Living a small life gave me leave to notice small things-like certain off-color spots in the St. Augustine grass which I correctly diagnosed as an early sign of chinch-bug infestation. Instead of saving the world, I saved the eighteen holes at Fort Pelham and felt surprisingly good about it.

Small disconnected facts, if you take note of them, have a way of becoming connected.

The great American philosopher, Charles Sanders Peirce, said that the most amazing thing about the universe is that apparently disconnected events are in fact not, that one can connect them. Amazing!

Here are a few disconnected facts, as untidy as these pesky English sparrows buzzing around the martin house.

Ellen.

Is she sick?

There is this: Change in personality: from a thrifty albeit lusty, abstemious albeit merry, Presbyterian girl to a hard-drinking, free-style duplicate-bridge fanatic.

Her sexual behavior.

Her gift for bridge: Van Dorn says that after three rounds of play she can calculate the probabilities of distribution of cards in individual hands as accurately as a computer.

Her relationship with Van Dorn.

The Azazel convention.

Bob Comeaux and John Van Dorn. Lucy says they are "up to something." The only evidence so far: Both are overly friendly toward me. Both want something. What? Bob wants me to work with him at Fedville. Why? Van Dorn wanted me to go to Fresno with Ellen. Why?

Three new patients (short case histories follow) who couldn't be more different, yet there is a certain eerie similarity, certain signs and symptoms in common, such as Change of personality. From the familiar anxieties, terrors, panics, phobias I used to treat to a curious flatness of tone. Their old symptoms are in a sense "cured," but are they better? Worse?

Change in sexuality: Sexual feelings more openly, yet more casually, expressed. Less monogamous? More promiscuous? Or simply more honest, part and parcel of the sexual revolution? Plus certain clues to changes in sexual behavior in women: less missionary positioning, front to front, and more front to rear, six to nine, Donna backing into me. Also a hint of estrus-like behavior in Mickey LaFaye, who speaks of her "times," not meaning her menses. Check menses in future histories.

Language behavior: Change from ordinary talk in more or less complete sentences-"I feel awful today," "I am plain and simply terrified," "The truth is, Doc, I can't stand that woman"-to two-or three-word fragments-"Feel good," "Come by me," "Over here," "Donna like Doc"-reminiscent of the early fragmentary telepathic sentences of a three-year-old, or perhaps the two-word chimp utterances described by primatologists-"Tickle Washoe," "More bananas."

Context loss: They respond to any learned stimulus like any other creature but not like an encultured creature, that is, any human in any culture. Example: Ask them out of the blue, Where is Schenectady? and if they know, they'll tell you-without asking you why you want to know.

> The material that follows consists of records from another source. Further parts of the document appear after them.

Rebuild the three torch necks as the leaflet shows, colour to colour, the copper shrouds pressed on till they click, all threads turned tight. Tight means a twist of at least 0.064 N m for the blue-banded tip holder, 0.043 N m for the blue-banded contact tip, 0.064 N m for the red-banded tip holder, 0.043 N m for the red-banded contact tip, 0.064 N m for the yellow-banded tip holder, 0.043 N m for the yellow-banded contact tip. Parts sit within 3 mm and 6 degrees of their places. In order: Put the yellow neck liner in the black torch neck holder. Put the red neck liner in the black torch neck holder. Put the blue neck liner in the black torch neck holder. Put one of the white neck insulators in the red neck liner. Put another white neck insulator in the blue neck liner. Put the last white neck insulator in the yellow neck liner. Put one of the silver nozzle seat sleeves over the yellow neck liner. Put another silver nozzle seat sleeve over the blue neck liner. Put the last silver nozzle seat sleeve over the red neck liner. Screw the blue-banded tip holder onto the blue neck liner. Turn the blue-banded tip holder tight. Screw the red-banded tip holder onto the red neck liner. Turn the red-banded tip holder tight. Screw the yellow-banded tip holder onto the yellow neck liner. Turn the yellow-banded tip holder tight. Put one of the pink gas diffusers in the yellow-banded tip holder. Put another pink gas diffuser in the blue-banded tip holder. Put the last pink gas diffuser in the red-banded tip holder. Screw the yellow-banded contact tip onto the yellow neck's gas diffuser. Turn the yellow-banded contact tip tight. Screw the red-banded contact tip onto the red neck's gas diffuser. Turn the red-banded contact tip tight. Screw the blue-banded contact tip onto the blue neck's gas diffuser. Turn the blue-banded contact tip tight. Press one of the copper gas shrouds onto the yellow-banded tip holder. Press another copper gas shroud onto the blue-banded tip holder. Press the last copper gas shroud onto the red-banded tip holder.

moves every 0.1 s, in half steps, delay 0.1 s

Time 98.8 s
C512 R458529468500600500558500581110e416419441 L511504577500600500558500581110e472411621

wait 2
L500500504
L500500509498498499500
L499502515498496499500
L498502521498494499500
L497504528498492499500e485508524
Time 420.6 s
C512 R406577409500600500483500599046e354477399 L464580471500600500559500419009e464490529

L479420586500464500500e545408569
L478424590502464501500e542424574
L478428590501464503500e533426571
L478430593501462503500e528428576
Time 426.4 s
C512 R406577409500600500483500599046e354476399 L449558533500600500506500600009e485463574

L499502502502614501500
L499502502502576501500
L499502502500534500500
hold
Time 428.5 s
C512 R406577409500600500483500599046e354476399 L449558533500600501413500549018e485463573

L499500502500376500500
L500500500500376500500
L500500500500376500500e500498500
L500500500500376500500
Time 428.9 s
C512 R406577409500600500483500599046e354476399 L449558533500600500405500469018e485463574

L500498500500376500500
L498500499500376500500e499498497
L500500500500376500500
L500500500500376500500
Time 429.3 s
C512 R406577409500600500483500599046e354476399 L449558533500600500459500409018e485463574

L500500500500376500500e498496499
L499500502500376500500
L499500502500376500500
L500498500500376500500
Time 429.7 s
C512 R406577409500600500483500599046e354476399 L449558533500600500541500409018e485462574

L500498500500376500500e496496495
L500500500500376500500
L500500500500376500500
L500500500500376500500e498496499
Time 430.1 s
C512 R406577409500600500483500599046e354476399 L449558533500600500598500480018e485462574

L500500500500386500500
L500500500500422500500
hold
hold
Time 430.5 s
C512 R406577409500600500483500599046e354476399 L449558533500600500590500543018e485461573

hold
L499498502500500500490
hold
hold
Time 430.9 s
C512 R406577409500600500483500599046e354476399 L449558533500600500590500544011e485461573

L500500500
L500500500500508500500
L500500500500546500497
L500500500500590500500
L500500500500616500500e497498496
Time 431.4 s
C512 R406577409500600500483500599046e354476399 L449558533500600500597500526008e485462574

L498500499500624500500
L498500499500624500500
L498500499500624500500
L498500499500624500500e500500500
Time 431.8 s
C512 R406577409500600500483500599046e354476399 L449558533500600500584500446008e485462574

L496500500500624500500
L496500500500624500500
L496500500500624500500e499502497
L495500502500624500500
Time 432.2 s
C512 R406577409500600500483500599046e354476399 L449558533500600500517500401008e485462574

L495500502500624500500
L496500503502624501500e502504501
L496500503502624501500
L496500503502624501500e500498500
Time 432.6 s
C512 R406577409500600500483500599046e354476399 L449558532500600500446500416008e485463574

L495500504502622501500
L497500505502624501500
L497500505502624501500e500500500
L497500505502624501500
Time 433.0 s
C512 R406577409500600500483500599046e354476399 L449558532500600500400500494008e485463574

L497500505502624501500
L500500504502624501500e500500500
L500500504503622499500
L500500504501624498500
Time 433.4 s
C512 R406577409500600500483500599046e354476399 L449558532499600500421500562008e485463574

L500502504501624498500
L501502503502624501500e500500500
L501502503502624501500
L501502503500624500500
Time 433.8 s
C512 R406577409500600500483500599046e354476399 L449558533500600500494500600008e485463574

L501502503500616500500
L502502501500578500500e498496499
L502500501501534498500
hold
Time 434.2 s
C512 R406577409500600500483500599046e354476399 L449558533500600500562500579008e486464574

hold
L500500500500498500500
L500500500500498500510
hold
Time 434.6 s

Idiot-savant response: They're not idiots but they're savants in the narrow sense of being able to recall any information they have ever received-unlike you and me, whose memory is subject to all manner of lapses, repressions, errors, but, rather, like a computer ordered to scan its memory banks. An ocular sign: eyes rolling up behind closed lids as if they were "seeing" a map when asked, Where is St. Louis?

Is this a syndrome? If so, what is its etiology? Exogenous? Bacterial? Viral? Chemical?

In a word, what's going on here?

Can't say. My series of patients is far too short. Three patients. I need fifty. I need blood chemistry, seven different kinds of brain scans, especially CORTscans.

Here comes a patient. Enrique Busch. I spy him a block away and hurry to get inside. Wouldn't do for a shrink to be caught sitting on the porch zinging paper P-51s at a martin hotel. Ellen taught me that when she was my receptionist-nurse. Act like a respectable physician. Wish I had her back.

Inside, just time enough to call Lucy Lipscomb. Nothing doing. I leave a message at the hospital that I'll see her around noon after I see more patients.

Here is Enrique.

CASE HISTORY # 1.

Enrique Busch is an old, chronically enraged ex-Salvadoran. Although he was not a member of one of the fourteen families who owned that unfortunate little country, he married into one and had the good fortune to get out with most of his money and his family and remove to Feliciana, where he bought up thousands of acres of cutover pineland, which he converted to Kentucky bluegrass country with horse farms, handsome barns, hunter-jumper courses, and even a polo field.

His presenting complaint two years ago: insomnia. His real complaint: rage. Every night he lay stiff with rage. He spent the day abusing people. I have never seen such an angry man. There is nothing like an angry Hispanic. It was killing him, this rage, with hypertension, sleeplessness, pills, and booze. He hated Communists, Salvadoran liberals, Salvadoran moderates, Salvadoran Indians, nuns, priests, fundamentalists, Cubans, Mexicans (!), blacks. He hated Americans, even though he had gone to Texas A&M, chosen this country, and done well here. Why did he hate the U.S.? Because we were suckers, weren't tough enough, were appeasing Communists, and sooner or later would find ourselves face to face with Soviet troops across the Rio Grande. And so on.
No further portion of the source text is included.